History

Tragic Happenings

Peter Putnam - Killed by a Drunk Driver

12817 Lake Shore Boulevard

Peter Putnam, who grew up at 12817 Lake Shore Boulevard, was killed on December 7, 1987, in Houma, Louisiana. He was riding his bicycle to work at dusk when he was hit and killed by a drunk driver. In keeping with his wishes, the Cleveland media did not publish news stories or obituary notices. Peter did not want anyone at his funeral. His body was returned to Cleveland and buried in Lake View Cemetery.

Peter was born on May 20, 1927, to John and Mildred Putnam. He graduated from University School in 1942. Because he was only sixteen years old, he stayed in Cleveland for a year studying at Case School of Applied Science and then admitted to Princeton University as a member of the class of 1946.

In 1943, he joined the U.S. Navy. After serving for three years, he resumed his education at Princeton University, graduating in 1948 with a physics degree. He later returned to Princeton, where he apprenticed under Albert Einstein and earned a Ph.D. in 1960.

The few people who remembered Peter from Princeton said he was something of a recluse. John Wheeler, his mentor at Princeton, said he was tall, good looking, charming, and extremely bright. He was a man who cared passionately about ideas. Although reclusive, Peter had a knack for making friends with offbeat people.

Because Peter’s family wanted him to be a lawyer, he enrolled at Yale University Law School. Still, he was more interested in studying the works of a brilliant English astronomer, physicist, mathematician, and pioneer in the field of cosmology. After two years, Peter left Yale and went to work for Sanders and Associates, an electronics firm for three days per week. Sanders paid him more than he needed to live on, so he sent the excess funds to Princeton.

Sanders also gave Peter some stock, which he also turned over to Princeton. He told the University to hold on to it, and by 1970, it was worth $1 million.

Union Theological Seminary in New York City hired him to teach in 1965. His classes were enormously popular. Officials at Union recalled Putnam as a brilliant loner, a man who had few close associates and failed to respect fellow faculty members who could not understand his ideas. Peter was happy for a while at Union, but the seminary, aware of the Putnam family’s affluence, began to pressure him for a substantial gift. Angry, Peter resigned from Union in the early 1970s.

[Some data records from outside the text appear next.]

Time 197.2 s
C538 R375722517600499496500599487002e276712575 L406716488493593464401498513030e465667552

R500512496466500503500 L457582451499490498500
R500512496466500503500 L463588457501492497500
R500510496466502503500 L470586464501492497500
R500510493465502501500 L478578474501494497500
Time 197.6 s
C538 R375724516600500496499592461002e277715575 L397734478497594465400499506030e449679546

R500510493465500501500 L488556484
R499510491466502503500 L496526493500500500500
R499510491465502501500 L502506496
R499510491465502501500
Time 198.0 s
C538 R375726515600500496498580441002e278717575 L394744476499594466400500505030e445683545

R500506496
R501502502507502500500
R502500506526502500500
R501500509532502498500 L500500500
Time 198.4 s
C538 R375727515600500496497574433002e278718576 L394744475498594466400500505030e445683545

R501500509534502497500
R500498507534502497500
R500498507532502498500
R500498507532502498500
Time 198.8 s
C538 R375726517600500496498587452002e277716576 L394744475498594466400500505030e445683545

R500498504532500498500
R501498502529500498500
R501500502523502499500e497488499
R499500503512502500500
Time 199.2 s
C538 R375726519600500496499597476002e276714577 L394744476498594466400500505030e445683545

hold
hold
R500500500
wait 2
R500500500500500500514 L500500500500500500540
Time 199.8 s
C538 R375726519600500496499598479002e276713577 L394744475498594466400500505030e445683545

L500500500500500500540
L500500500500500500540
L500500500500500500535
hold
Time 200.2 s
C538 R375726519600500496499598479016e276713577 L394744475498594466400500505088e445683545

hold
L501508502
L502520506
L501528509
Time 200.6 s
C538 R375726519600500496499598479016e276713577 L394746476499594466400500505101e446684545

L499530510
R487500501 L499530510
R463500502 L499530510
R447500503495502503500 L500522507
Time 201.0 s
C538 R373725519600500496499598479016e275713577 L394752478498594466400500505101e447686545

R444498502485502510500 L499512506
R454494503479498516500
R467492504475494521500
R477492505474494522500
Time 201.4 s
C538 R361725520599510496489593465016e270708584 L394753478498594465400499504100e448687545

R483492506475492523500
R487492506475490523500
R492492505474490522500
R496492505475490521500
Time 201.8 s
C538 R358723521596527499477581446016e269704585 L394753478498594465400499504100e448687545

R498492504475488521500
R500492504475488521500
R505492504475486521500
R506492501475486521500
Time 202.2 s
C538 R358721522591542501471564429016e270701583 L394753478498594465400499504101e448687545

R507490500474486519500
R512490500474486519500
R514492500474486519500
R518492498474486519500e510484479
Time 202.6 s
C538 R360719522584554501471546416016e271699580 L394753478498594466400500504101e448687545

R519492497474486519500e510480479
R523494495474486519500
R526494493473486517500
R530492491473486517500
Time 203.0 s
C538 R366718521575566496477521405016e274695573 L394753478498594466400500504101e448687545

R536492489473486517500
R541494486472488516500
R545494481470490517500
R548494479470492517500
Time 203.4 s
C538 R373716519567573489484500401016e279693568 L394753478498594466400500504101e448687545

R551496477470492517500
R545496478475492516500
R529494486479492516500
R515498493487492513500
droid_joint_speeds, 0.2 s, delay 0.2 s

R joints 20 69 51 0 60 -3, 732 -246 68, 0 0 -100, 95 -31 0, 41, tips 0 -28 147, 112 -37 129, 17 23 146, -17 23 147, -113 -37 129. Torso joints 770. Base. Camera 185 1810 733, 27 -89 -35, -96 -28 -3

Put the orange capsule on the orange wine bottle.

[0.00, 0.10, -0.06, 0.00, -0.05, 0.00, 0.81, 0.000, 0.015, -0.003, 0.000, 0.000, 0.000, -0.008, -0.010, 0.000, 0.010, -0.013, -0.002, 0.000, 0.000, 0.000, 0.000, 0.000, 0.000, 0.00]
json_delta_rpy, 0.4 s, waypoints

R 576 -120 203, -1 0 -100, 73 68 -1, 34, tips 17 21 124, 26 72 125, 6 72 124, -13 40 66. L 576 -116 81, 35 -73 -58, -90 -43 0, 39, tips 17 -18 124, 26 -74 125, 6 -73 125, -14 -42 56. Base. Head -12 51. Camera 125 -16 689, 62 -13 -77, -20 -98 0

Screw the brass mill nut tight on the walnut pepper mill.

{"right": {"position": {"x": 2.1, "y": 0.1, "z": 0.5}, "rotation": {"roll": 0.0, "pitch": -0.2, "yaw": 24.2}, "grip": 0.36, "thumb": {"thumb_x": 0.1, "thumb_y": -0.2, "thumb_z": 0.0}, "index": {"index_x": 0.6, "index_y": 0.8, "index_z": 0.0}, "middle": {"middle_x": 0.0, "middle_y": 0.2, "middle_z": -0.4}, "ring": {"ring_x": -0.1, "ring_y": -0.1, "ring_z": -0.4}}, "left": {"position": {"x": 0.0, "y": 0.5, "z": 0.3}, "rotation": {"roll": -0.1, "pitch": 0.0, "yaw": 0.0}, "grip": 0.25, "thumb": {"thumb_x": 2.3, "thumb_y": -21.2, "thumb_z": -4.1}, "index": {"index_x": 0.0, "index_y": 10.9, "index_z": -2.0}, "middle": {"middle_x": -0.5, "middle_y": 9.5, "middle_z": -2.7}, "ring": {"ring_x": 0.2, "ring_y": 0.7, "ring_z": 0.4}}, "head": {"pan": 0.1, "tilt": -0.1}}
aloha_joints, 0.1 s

Peter established the Mildred Andrews Fund on March 16, 1972. In 1990, it ranked as the fourth largest independent foundation in northeast Ohio. The private operating foundation funded higher education and art, with an emphasis on sculpture. The foundation donated funds to pre-selected organizations but did not accept applications.

In 1974, Peter became a volunteer for VISTA, a government program established in 1964 to improve people's living conditions in impoverished areas of the United States. He had been living with John Claude DeBrew, an ex-serviceman Peter had met in New York. When VISTA sent Peter to work with the rural poor in Houma, Louisiana, DeBrew went with him. He and DeBrew moved into a small apartment building in Houma.

Peter determined the VISTA program in Houma to be corrupt, so he resigned, and, for a while, he used his engineering skills to repair radio and television sets. Still determined not to use his family’s money for his personal needs, he eventually found work as a janitor on the night shift at one of the Louisiana Department of Transportation’s warehouses. It broke Mildred's heart when told that Peter had been a janitor. He idled the time away, writing philosophical essays, monitoring the family's stock portfolio, and studying art.

While most considered Peter a brilliant enigma, many of his closest associates discovered another side to Peter that few others were permitted to see. To their amazement, they learned that Peter had tripled the value of his family’s fortune by investing in risky stock ventures that panned out. They found that Peter had been well-prepared in the event of his untimely death, leaving behind an airtight will with the bulk of the estate going to the Nature Conservancy, the most significant gift the organization had ever received.